Codeforces Gym 100803D Space Golf 物理题

Space Golf

题目连接：

http://codeforces.com/gym/100803/attachments

Description

You surely have never heard of this new planet surface exploration scheme, as it is being carried

out in a project with utmost secrecy. The scheme is expected to cut costs of conventional rovertype

mobile explorers considerably, using projected-type equipment nicknamed “observation

bullets”.

Bullets do not have any active mobile abilities of their own, which is the main reason of their

cost-efficiency. Each of the bullets, after being shot out on a launcher given its initial velocity,

makes a parabolic trajectory until it touches down. It bounces on the surface and makes another

parabolic trajectory. This will be repeated virtually infinitely.

We want each of the bullets to bounce precisely at the respective spot of interest on the planet

surface, adjusting its initial velocity. A variety of sensors in the bullet can gather valuable data

at this instant of bounce, and send them to the observation base. Although this may sound like

a conventional target shooting practice, there are several issues that make the problem more

difficult.

• There may be some obstacles between the launcher and the target spot.

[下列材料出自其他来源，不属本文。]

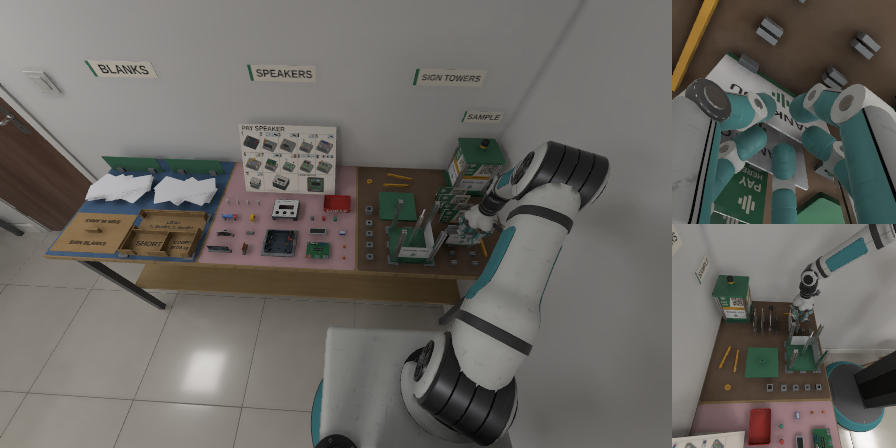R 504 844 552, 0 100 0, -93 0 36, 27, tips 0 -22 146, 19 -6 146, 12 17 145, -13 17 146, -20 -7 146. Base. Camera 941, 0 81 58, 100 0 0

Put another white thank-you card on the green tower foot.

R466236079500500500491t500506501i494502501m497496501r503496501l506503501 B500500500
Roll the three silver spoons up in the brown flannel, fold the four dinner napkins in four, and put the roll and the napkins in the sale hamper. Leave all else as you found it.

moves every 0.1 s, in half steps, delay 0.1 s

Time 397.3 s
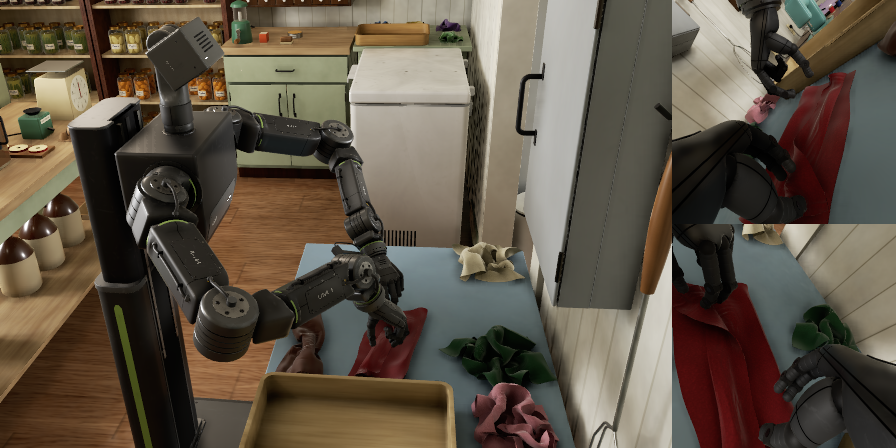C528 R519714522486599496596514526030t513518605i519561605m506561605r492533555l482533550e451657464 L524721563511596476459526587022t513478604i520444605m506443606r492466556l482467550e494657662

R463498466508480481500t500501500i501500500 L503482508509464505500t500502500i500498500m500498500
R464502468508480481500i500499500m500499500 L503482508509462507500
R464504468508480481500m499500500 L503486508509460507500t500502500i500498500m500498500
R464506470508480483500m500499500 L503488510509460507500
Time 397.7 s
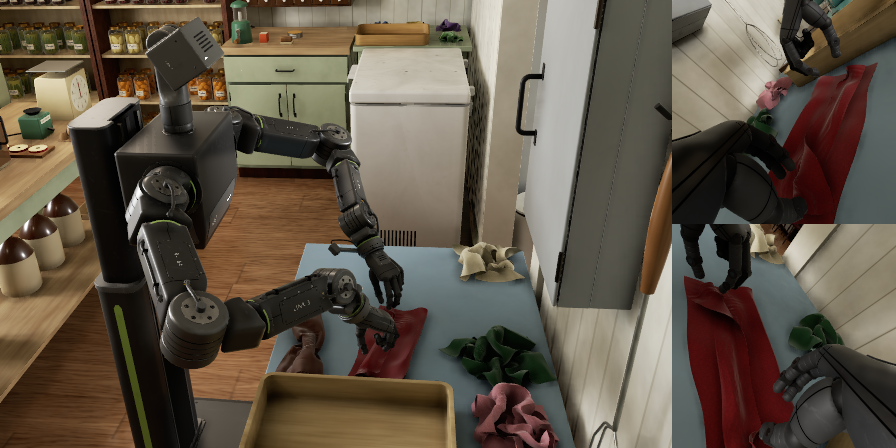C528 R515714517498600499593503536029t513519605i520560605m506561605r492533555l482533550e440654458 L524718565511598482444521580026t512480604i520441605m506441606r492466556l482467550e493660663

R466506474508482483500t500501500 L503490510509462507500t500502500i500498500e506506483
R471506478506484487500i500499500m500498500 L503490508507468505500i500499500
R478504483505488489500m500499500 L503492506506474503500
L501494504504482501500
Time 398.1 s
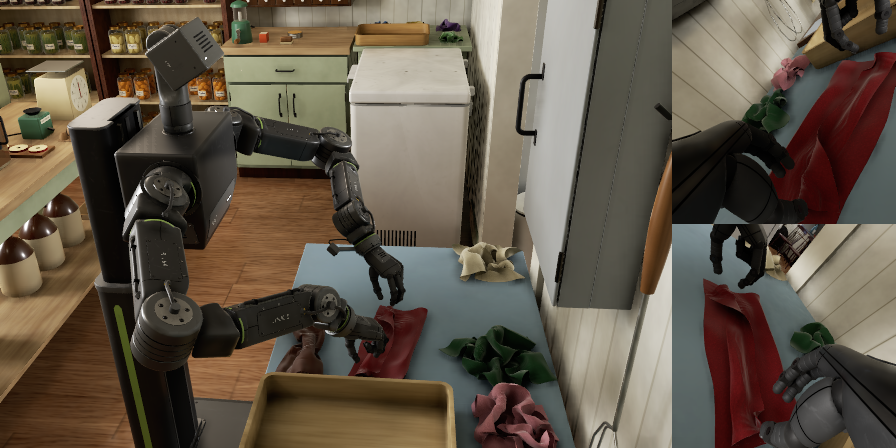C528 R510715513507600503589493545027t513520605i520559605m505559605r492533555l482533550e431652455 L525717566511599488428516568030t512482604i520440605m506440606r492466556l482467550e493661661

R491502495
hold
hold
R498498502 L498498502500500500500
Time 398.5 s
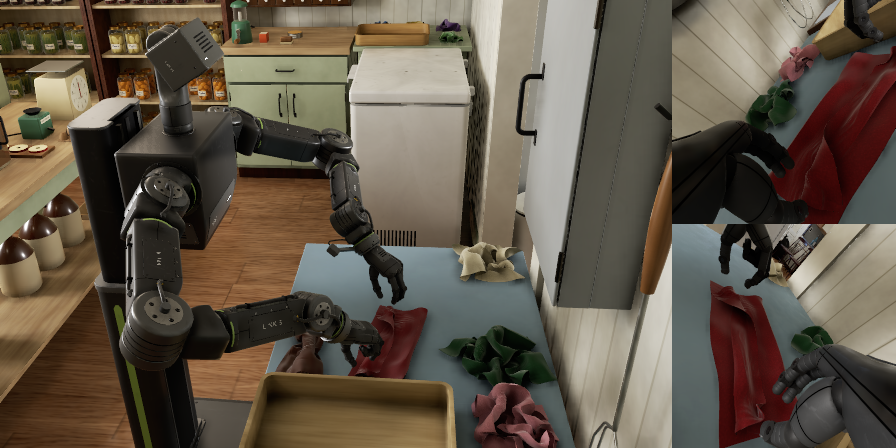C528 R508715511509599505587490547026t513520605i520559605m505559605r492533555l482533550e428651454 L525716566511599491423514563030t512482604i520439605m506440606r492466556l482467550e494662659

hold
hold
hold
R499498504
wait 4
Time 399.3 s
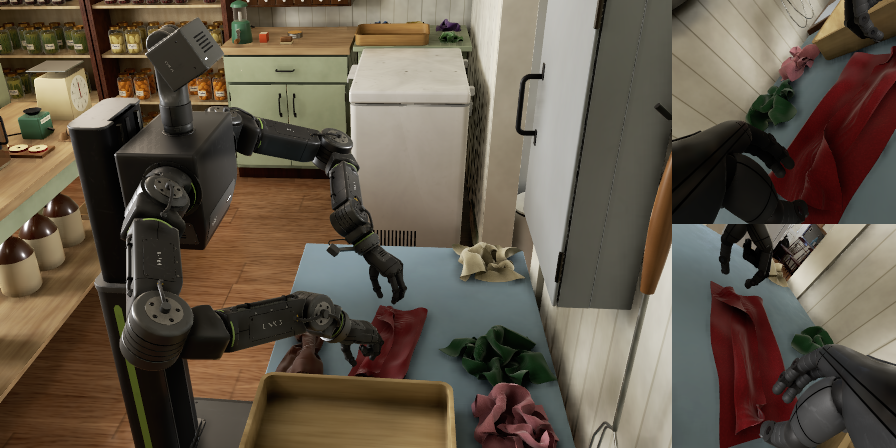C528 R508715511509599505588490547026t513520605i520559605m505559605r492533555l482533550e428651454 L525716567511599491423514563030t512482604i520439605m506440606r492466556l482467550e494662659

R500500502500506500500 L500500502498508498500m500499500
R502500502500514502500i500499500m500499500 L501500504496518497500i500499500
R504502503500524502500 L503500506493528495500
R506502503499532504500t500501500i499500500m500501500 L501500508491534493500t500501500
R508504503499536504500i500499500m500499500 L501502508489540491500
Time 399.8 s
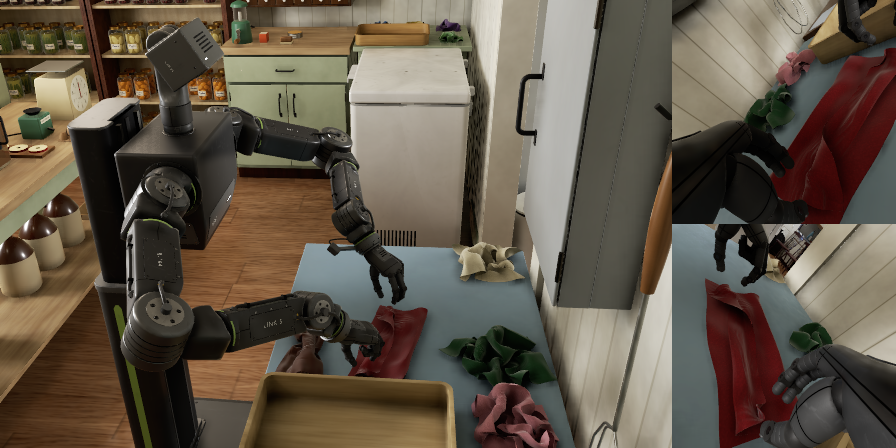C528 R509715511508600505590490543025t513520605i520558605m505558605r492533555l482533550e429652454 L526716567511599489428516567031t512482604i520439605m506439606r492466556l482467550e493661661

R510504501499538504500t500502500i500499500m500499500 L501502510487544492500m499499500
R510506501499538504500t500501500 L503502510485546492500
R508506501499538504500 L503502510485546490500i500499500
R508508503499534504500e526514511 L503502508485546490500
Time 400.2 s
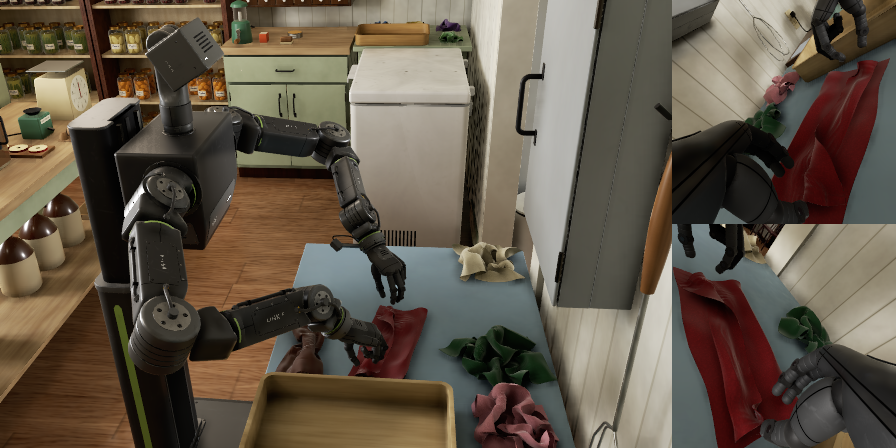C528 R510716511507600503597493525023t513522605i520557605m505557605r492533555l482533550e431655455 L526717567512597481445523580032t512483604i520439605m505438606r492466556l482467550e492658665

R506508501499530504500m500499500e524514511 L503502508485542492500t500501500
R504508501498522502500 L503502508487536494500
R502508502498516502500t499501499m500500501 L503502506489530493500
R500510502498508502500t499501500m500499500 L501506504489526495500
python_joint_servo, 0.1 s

The obstacles

stand upright and are very thin that we can ignore their widths. Once the bullet touches

any of the obstacles, we cannot be sure of its trajectory thereafter. So we have to plan

launches to avoid these obstacles.

• Launching the bullet almost vertically in a speed high enough, we can easily make it hit

the target without touching any of the obstacles, but giving a high initial speed is energyconsuming.

Energy is extremely precious in space exploration, and the initial speed of the

bullet should be minimized. Making the bullet bounce a number of times may make the

bullet reach the target with lower initial speed.

• The bullet should bounce, however, no more than a given number of times. Although

the body of the bullet is made strong enough, some of the sensors inside may not stand

repetitive shocks. The allowed numbers of bounces vary on the type of the observation

bullets.

You are summoned engineering assistance to this project to author a smart program that tells

the minimum required initial speed of the bullet to accomplish the mission.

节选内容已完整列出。